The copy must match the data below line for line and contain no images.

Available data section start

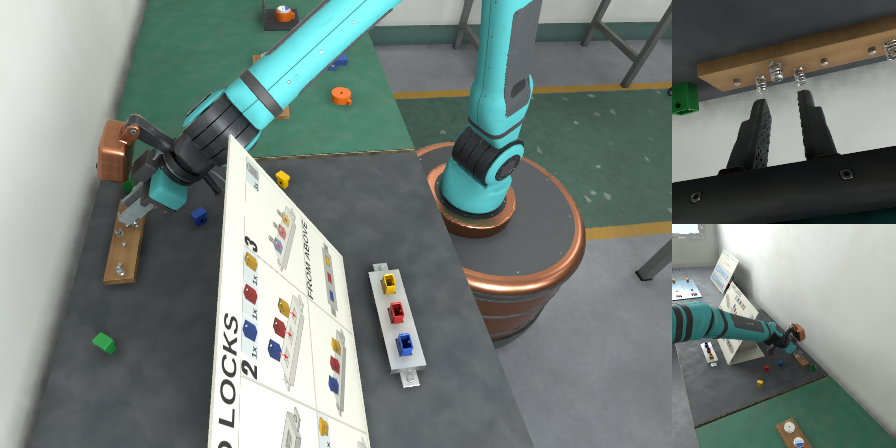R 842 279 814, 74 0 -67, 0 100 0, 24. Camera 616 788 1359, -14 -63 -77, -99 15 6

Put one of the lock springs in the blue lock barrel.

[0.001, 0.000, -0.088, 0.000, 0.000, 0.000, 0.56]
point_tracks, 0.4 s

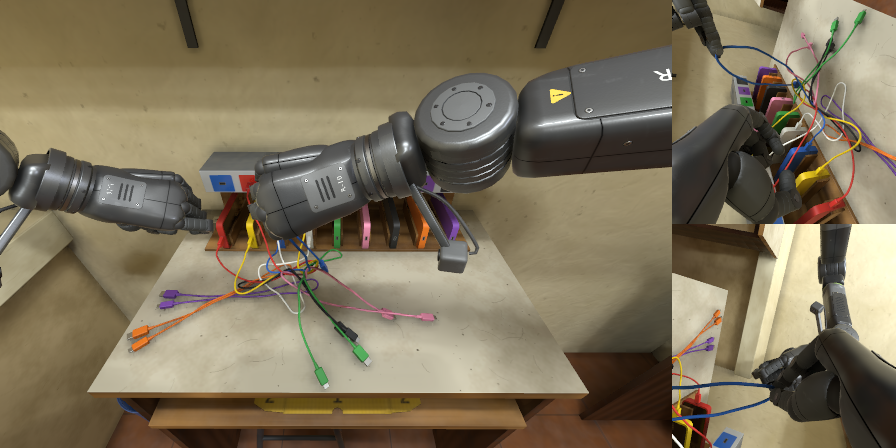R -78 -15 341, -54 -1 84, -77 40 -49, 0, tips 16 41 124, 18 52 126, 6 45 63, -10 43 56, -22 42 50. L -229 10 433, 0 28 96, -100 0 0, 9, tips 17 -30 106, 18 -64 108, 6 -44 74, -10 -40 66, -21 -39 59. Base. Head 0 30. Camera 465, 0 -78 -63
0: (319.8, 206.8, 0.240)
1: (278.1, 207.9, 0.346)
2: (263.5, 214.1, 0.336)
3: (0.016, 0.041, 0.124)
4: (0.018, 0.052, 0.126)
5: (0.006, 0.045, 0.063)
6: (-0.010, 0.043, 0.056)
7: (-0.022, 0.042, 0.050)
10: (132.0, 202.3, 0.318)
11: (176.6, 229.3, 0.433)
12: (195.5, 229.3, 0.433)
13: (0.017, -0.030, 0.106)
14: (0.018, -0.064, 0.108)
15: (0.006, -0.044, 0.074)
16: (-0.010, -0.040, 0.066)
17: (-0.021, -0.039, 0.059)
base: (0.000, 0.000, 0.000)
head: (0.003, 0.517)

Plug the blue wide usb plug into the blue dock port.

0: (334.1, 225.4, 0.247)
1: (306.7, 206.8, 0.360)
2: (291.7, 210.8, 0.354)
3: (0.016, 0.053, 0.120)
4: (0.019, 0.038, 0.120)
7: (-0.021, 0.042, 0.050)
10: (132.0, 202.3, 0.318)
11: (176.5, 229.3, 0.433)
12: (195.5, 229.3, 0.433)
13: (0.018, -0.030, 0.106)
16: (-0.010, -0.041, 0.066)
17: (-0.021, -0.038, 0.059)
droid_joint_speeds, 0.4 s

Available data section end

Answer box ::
R 842 279 814, 74 0 -67, 0 100 0, 24. Camera 616 788 1359, -14 -63 -77, -99 15 6

Put one of the lock springs in the blue lock barrel.

[0.001, 0.000, -0.088, 0.000, 0.000, 0.000, 0.56]
point_tracks, 0.4 s

R -78 -15 341, -54 -1 84, -77 40 -49, 0, tips 16 41 124, 18 52 126, 6 45 63, -10 43 56, -22 42 50. L -229 10 433, 0 28 96, -100 0 0, 9, tips 17 -30 106, 18 -64 108, 6 -44 74, -10 -40 66, -21 -39 59. Base. Head 0 30. Camera 465, 0 -78 -63
0: (319.8, 206.8, 0.240)
1: (278.1, 207.9, 0.346)
2: (263.5, 214.1, 0.336)
3: (0.016, 0.041, 0.124)
4: (0.018, 0.052, 0.126)
5: (0.006, 0.045, 0.063)
6: (-0.010, 0.043, 0.056)
7: (-0.022, 0.042, 0.050)
10: (132.0, 202.3, 0.318)
11: (176.6, 229.3, 0.433)
12: (195.5, 229.3, 0.433)
13: (0.017, -0.030, 0.106)
14: (0.018, -0.064, 0.108)
15: (0.006, -0.044, 0.074)
16: (-0.010, -0.040, 0.066)
17: (-0.021, -0.039, 0.059)
base: (0.000, 0.000, 0.000)
head: (0.003, 0.517)

Plug the blue wide usb plug into the blue dock port.

0: (334.1, 225.4, 0.247)
1: (306.7, 206.8, 0.360)
2: (291.7, 210.8, 0.354)
3: (0.016, 0.053, 0.120)
4: (0.019, 0.038, 0.120)
7: (-0.021, 0.042, 0.050)
10: (132.0, 202.3, 0.318)
11: (176.5, 229.3, 0.433)
12: (195.5, 229.3, 0.433)
13: (0.018, -0.030, 0.106)
16: (-0.010, -0.041, 0.066)
17: (-0.021, -0.038, 0.059)
droid_joint_speeds, 0.4 s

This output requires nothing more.